Testing with Virtualbox

# fast test on one machine
KITCHEN_YAML=".kitchen.vagrant.yml" bundle exec kitchen test ssh-ubuntu-1804

# test on all machines
KITCHEN_YAML=".kitchen.vagrant.yml" bundle exec kitchen test

# for development
KITCHEN_YAML=".kitchen.vagrant.yml" bundle exec kitchen create ssh-ubuntu-1804
KITCHEN_YAML=".kitchen.vagrant.yml" bundle exec kitchen converge ssh-ubuntu-1804

For more information see test-kitchen

FAQ / Pitfalls

I can't log into my account. I have registered the client key, but it still doesn't let me it.

If you have exhausted all typical issues (firewall, network, key missing, wrong key, account disabled etc.), it may be that your account is locked. The quickest way to find out is to look at the password hash for your user:

sudo grep myuser /etc/shadow

If the hash includes an !, your account is locked:

myuser:!:16280:7:60:7:::

The proper way to solve this is to unlock the account (passwd -u myuser). If the user doesn't have a password, you should can unlock it via:

usermod -p "*" myuser

Alternatively, if you intend to use PAM, you enabled it via ssh_use_pam: true.

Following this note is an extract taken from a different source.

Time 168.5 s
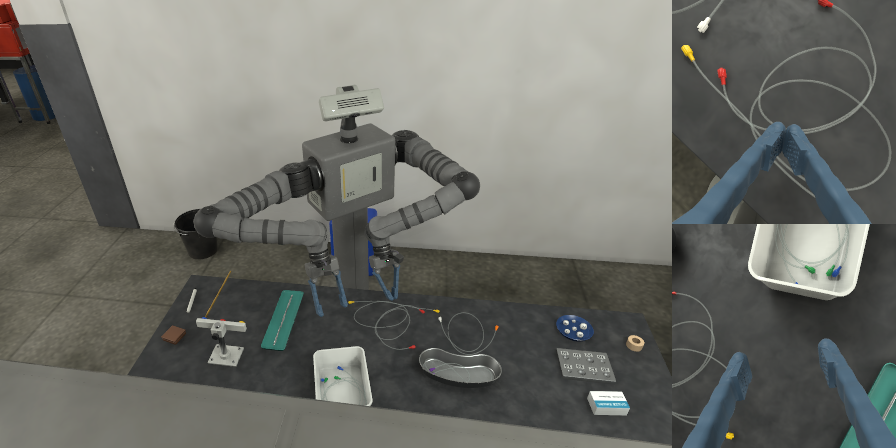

PAM will allow locked users to get in with keys.

Why doesn't my application connect via SSH anymore?

Always look into log files first and if possible look at the negotiation between client and server that is completed when connecting.

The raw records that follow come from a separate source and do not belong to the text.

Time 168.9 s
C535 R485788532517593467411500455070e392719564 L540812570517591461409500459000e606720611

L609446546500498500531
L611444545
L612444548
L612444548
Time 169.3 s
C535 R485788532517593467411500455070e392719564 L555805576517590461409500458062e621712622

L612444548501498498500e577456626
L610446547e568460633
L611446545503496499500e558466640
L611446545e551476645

We have seen some issues in applications (based on python and ruby) that are due to their use of an outdated crypto set. This collides with this hardening module, which reduced the list of ciphers, message authentication codes (MACs) and key exchange (KEX) algorithms to a more secure selection.

After using the role Ansibles template/copy/file module does not work anymore!

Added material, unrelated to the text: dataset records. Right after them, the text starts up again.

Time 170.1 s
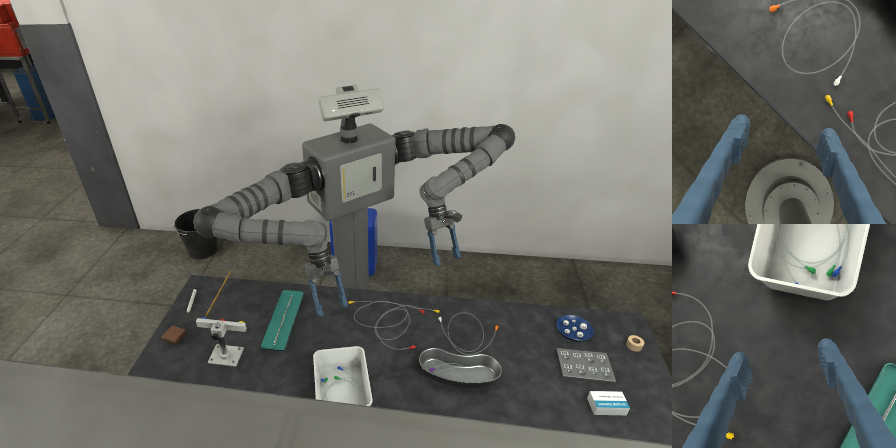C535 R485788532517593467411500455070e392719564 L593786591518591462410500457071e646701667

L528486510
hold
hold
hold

This role by default deactivates SFTP. Ansible uses by default SFTP to transfer files to the remote hosts. You have to set scp_if_ssh = True in your ansible.cfg. This way Ansible uses SCP to copy files. Alternatively you can enable SFTP again by setting sftp_enabled to true.

Cannot restart sshd-service due to lack of privileges

If you get the following error when running handler "restart sshd"

Unable to restart service ssh: Failed to restart ssh.service: Access denied

or

failure 1 running systemctl show for 'ssh': Failed to connect to bus: No such file or directory

either run the playbook as root (without become: yes at the playbook level), or add become: yes to the handler.

This is a bug with Ansible: see here and here for more information.

Contributing

See contributor guideline.

License and Author

Licensed under the Apache License, Version 2.0 (the "License"); you may not use this file except in compliance with the License. You may obtain a copy of the License at

http://www.apache.org/licenses/LICENSE-2.0

Unless required by applicable law or agreed to in writing, software distributed under the License is distributed on an "AS IS" BASIS, WITHOUT WARRANTIES OR CONDITIONS OF ANY KIND, either express or implied. See the License for the specific language governing permissions and limitations under the License.